Afternoon Sunlight 1933

Jean Paul Lemieux, Afternoon Sunlight, 1933

Jean Paul Lemieux, Afternoon Sunlight (Soleil d’après-midi), 1933
Oil on canvas, 76.7 x 86.7 cm
Musée national des beaux-arts du Québec, Quebec City

Art Canada Institute, A.Y. Jackson, A Quebec Farm, c. 1930
A.Y. Jackson, A Quebec Farm, c. 1930, oil on canvas, 82 x 102.3 cm, National Gallery of Canada, Ottawa. A.Y. Jackson’s work was widely exhibited in Montreal in the 1920s and 1930s, and Lemieux would have been familiar with the artist’s scenes of the Quebec countryside

Afternoon Sunlight is a work of the artist’s youth, completed before he graduated from the École des beaux-arts de Montréal. It shows that he had taken notice of the ideas of the Group of Seven (Edwin Holgate [1892–1977], Lemieux’s favourite teacher at the École, became a member of the Group in 1930), and like them he was aiming for a subjective interpretation of the landscape. He had long been impressed by the magnificent views around the Charlevoix region, which are marked by rhythmically recurring gorges and vertiginously steep headlands. It was a part of the country that had been frequented by Arthur Lismer (1885–1969) and A.Y. Jackson (1882–1974), with the ethnologist Marius Barbeau (1883–1969), in 1925.
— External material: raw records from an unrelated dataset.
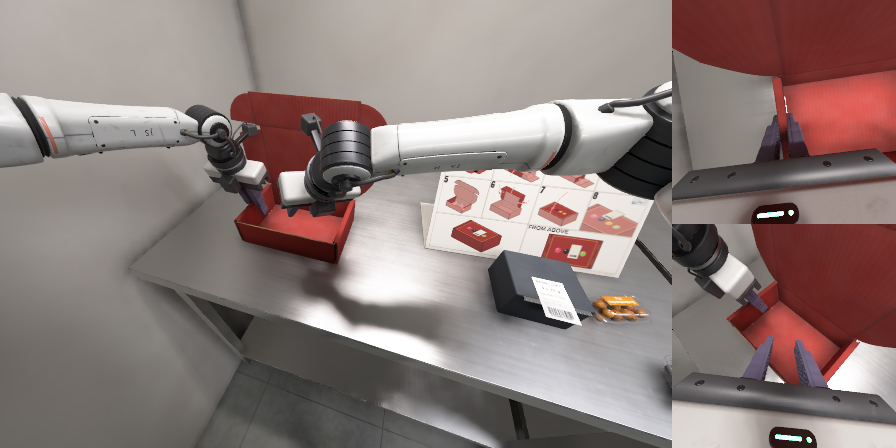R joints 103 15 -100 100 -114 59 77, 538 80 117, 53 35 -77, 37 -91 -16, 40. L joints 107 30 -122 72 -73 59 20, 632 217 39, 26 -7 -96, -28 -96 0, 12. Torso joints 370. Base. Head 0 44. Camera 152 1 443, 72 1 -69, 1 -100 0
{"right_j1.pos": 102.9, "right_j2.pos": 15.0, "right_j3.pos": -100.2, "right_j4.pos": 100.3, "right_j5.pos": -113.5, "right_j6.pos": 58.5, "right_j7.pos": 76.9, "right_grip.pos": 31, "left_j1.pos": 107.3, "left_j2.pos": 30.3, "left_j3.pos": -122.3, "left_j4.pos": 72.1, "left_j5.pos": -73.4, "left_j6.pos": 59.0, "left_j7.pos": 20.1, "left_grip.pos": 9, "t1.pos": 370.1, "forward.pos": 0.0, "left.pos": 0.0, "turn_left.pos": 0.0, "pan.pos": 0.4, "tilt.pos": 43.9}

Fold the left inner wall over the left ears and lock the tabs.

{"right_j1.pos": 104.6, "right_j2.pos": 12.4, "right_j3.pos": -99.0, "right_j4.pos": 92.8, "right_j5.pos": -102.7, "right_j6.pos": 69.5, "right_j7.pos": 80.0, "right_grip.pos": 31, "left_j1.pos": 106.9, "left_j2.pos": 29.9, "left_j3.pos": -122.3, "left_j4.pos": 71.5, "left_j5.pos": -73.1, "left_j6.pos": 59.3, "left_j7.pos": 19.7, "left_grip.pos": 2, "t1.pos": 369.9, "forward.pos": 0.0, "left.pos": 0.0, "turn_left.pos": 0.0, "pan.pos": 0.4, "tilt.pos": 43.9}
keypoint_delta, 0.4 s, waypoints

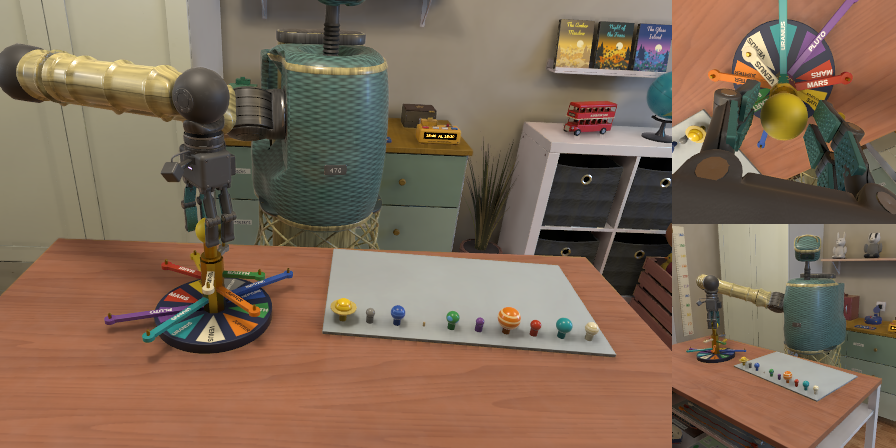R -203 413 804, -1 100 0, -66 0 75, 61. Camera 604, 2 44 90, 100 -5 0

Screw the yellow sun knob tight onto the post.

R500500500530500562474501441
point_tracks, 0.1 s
In this painting Lemieux depicts the capes at Les Éboulements thrusting out into the water. He reduces the signs of human habitation to an absolute minimum, privileging the successive horizontals of land and water all the way back to the mountains that close off the space, their diagonal forms outlined against a sky filled with cumulus clouds that, viewed from a low angle, seem to be flying fast over the peaks.


The influence of the Group of Seven also appears in Lemieux’s use of forceful lines dominated by a generous impasto and richly contrasting colours. The unity of the composition is ruled by the energetic rhythms of nature, which the painter has bathed in the glowing light of a summer afternoon.